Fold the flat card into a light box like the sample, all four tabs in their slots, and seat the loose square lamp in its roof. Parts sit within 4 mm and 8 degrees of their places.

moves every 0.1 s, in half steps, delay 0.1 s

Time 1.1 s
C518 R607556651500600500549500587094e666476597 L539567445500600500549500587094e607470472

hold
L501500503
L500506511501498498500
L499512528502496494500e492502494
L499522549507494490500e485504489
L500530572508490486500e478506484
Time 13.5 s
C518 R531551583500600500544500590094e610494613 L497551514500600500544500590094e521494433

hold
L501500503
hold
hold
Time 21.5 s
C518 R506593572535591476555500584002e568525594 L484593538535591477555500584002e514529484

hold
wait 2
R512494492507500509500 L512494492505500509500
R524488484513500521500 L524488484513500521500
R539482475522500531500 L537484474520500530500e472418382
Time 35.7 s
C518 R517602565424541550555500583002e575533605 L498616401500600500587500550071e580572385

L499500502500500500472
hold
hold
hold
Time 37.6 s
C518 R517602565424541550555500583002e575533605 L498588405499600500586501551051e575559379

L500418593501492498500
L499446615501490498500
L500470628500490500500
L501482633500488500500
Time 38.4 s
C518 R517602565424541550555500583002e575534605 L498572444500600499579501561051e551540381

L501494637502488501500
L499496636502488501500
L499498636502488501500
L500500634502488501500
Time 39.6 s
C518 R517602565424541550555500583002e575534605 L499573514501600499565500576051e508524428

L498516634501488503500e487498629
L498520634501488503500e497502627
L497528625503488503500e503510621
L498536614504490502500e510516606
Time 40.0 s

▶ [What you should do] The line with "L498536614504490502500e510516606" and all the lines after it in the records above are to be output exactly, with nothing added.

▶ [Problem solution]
L498536614504490502500e510516606
Time 40.0 s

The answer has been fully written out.